9. Private companies
This might not be surprising, with the advent of SpaceX, but, to people 20 years ago, the thought that private companies with $12 billion in funding would be docking vehicles at the space station would have been a strange one. This is worth a mention, given the company’s ramping up of its activities, with its first-ever launch from the Kennedy Space Center taking place on February 19, 2017.
10. Remains of the deceased
Some of the remains of several notable people have been brought to the space station, including portions of the remains of physicist Gerard K O’Neill (1927–1992), Star Trek creator Gene Roddenberry (1921-1991), and rocket scientist Krafft Ehricke (1917–1984).
Animals in space have a long history (longer than ours), but what might surprise you is the sheer volume and range of species that make the trip. Each shuttle flight to the space station carries around two dozen species, and over 3,000 bees were on the station at one stage.
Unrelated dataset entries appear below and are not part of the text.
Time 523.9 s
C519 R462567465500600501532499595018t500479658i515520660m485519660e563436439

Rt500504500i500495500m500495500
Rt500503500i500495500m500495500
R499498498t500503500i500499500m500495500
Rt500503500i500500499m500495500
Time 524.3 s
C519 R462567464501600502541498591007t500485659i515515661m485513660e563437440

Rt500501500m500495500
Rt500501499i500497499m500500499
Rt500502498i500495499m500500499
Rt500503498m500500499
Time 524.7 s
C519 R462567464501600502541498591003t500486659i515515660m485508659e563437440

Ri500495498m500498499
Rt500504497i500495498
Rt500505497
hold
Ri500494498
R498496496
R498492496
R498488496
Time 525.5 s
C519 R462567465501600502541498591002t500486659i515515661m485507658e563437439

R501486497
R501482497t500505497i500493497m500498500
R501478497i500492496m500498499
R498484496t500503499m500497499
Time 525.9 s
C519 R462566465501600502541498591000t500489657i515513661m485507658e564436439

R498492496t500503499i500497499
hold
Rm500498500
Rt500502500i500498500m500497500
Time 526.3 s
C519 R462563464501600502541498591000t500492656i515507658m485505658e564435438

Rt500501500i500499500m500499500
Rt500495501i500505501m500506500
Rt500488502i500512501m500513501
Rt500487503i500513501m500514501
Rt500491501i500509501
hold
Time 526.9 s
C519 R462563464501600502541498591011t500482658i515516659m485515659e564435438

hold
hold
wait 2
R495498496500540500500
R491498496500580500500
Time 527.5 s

12. A whole range of bizarre knick-knacks and mementos
These include clay from the pitcher’s mound in Yankee stadium, a 6-book library, a lightsaber prop, and a NASCAR flag. In fact, NASA technology has been used in NASCAR vehicles, and the two organizations have close links.
Some of these objects and additions may seem trivial, but the ability to safely contain animals, objects, and activities on the space station is a major engineering challenge and a crucial component of making space inhabitation liveable. It is not easy to keep a colony of animals alive 220 miles above the Earth’s surface, and these feats represent the pinnacle of human and engineering achievement. These advances mean that, someday, you may be able to venture into space comfortably with a private space travel provider. Just don’t forget to pack your corned-beef sandwich.